Opnsense 100% CPU utilization due to rand_harvest
A workaround for high CPU utilization (99-100%) when running Opnsense in Hetzner Cloud or other KVM environments caused by rand_harvestq.
Running Opnsense on Hetzner Cloud lead to an issue where the instance was consistently at 99-100% CPU utilization, impacting the ability to perform any operations. This was caused by a process for random number generation or entropy called rand_harvest or rand_harvestq.
This process uses a kernel module called virtio_random.ko on hosts running on KVM as the hypervisor - such as Hetzner Cloud.
The full-tilt CPU utilization was breaking the ability to modify Wireguard configurations without rebooting the host each time I needed to restart the service for a given Wireguard instance.
If you have access to the underlying KVM hypervisor, you may be able to add a VirtIO Random Number Generator to your VM to solve this.
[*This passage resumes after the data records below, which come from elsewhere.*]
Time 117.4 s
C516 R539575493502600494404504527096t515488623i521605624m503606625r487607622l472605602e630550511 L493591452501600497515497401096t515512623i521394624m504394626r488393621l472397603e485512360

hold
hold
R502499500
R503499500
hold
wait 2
If this is a cloud environment out of your control, see the below workaround.
Workaround:
This workaround simply moves the kernel module called virtio_random.ko to a new directory so that it does not load upon boot.
SSH into the Opnsense instance - select option 8 for shell:
Move the virtio_random.ko kernel module:
You'll create a directory for the disabled kernel module to reside in, then move it.
mkdir /boot/disabled/ && mv /boot/kernel/virtio_random.ko /boot/disabled/
Check that the kernel module was moved:
ls cd /boot/disabled/
virtio_random.ko
You should see virtio_random.ko located here.
Once confirmed, reboot:
reboot
Before reboot:
After reboot:
Implications
I'm not 100% sure of the implications of disabling this module, but this workaround does solve the CPU utilization problem which was bringing Opnsense to a crawl.
This may or may not persist Opnsense software version upgrades.
Source of this workaround:
This source is in German, it can be translated, but, I'm also writing out the process in English to make it easier. It was somewhat hard to find this when performing searches in English.
FreeBSD Issue Tracker:
It does appear this issue is logged, but, has no current actual resolution.